John settles back into his seat, feeling bleak. He isn’t exactly desperate to chat with the man who gave Moriarty the ammunition to destroy Sherlock, anyway. His leg is throbbing, he’s knackered, and if the entire press corps turned up screaming, ‘Fake genius rises from the dead!’ right now he’d probably just give them the finger.

‘Great,’ he grunts. ‘We’ve really left the cloak and dagger behind us, then.’

‘K5’ turns out to be a fully-furnished fake-residential flat in an anonymous block in Shoreditch, no doubt bugged to high heaven. At least John no longer has to worry about Sherlock jumping out of the windows. He pulls his clothes off as soon as the ’Croft Girl withdraws, and falls asleep ten seconds after landing on the bed.

He wakes to see the digital clock showing 5.07am. Sherlock is jabbing him in the ribs.

‘Wake up!’ Sherlock whispers, unnecessarily. And why the hell is he bothering to whisper? But even sleep-sodden, John puts two and two together as soon as Sherlock points at the bedroom door.

‘Oh. You two can actually detect each other through walls, can’t you?’ says John.

‘Stop jabbering and come on,’ retorts Sherlock, shrugging into the dressing gown he left out the previous night. While John scrabbles for his own clothes, Sherlock tugs the door open, strides out into the living room and flicks on the light.

John gets a brief glimpse of Mycroft at the window in the half-dark, leaning on his umbrella and glaring moodily into the street before the entire room is bathed in yellow light and Mycroft practically launches himself away from the glass. Sherlock crosses to the window and pulls the curtains shut.

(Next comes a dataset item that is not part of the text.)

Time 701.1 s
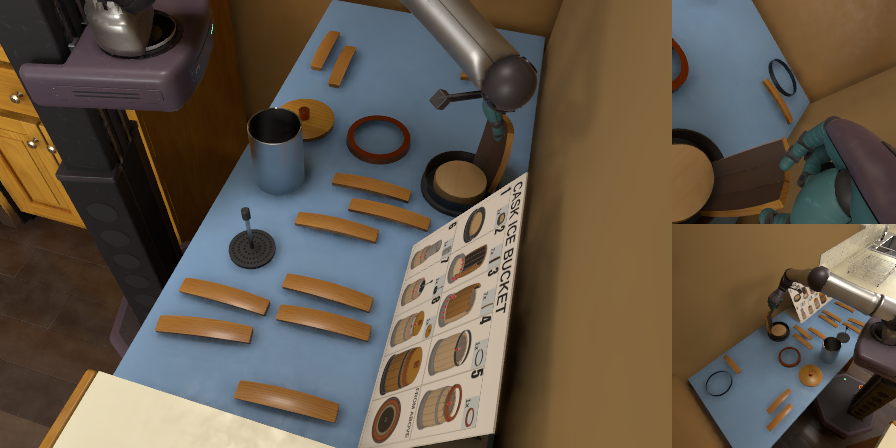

‘Oh dear, security breach?’ says Sherlock. ‘How sloppy. I should fire someone over that. Except, oh wait. I don’t work for you. Even if you’re about to treat me as if I do.’

Mycroft has already recovered his composure. John stays by the bedroom door doing up his shirt, still not fully awake, and not confident that he can be much use. But Sherlock has deliberately involved him, so he’s going to stay on hand.

‘Mycroft,’ John says.

‘Ah, John, welcome back to England,’ says Mycroft, tapping his dry umbrella against his shoe. ‘I trust you are well?’

‘Do you? I’ve been shot again, I’ll have lost my job for running off without notice and I rather think I’m starting a cold.’

‘Oh dear, perhaps -’ starts Mycroft.

‘John, you can shoot him later,’ interrupts Sherlock. ‘Mycroft, you want me to do a press conference, I suppose?’

Mycroft pulls a pained face. He begins pacing the room, frowning at the tip of his umbrella.

‘Well, Sherlock, “want” does not, in fact, describe how I feel about you addressing the national media live and uncensored. Nevertheless, you are broadly correct, and my people are on it. The story will break this morning, after which the Metropolitan Police will be our hosts for the press conference, as the accusations against you were initially a regrettable blunder on their part. You will be provided with a statement by my people, and you will read it, after which I regret to say you will take questions from the press - it will seem too staged if you don’t. Ah well. Once the truth is out, I’m sure that the The Sun in particular will be eager to print a full retraction, accompanied by the correct version of the story.’

‘OK...’ says John slowly, trying to fire his brain up. Sherlock has already briefed him on the ‘correct’ version: Sherlock unmasked Moriarty, who then put him in fear of his life, leading him to fake suicide, after which Moriarty was killed by one of his own assassins and Sherlock went into hiding abroad while the evidence could be gathered to clear his name...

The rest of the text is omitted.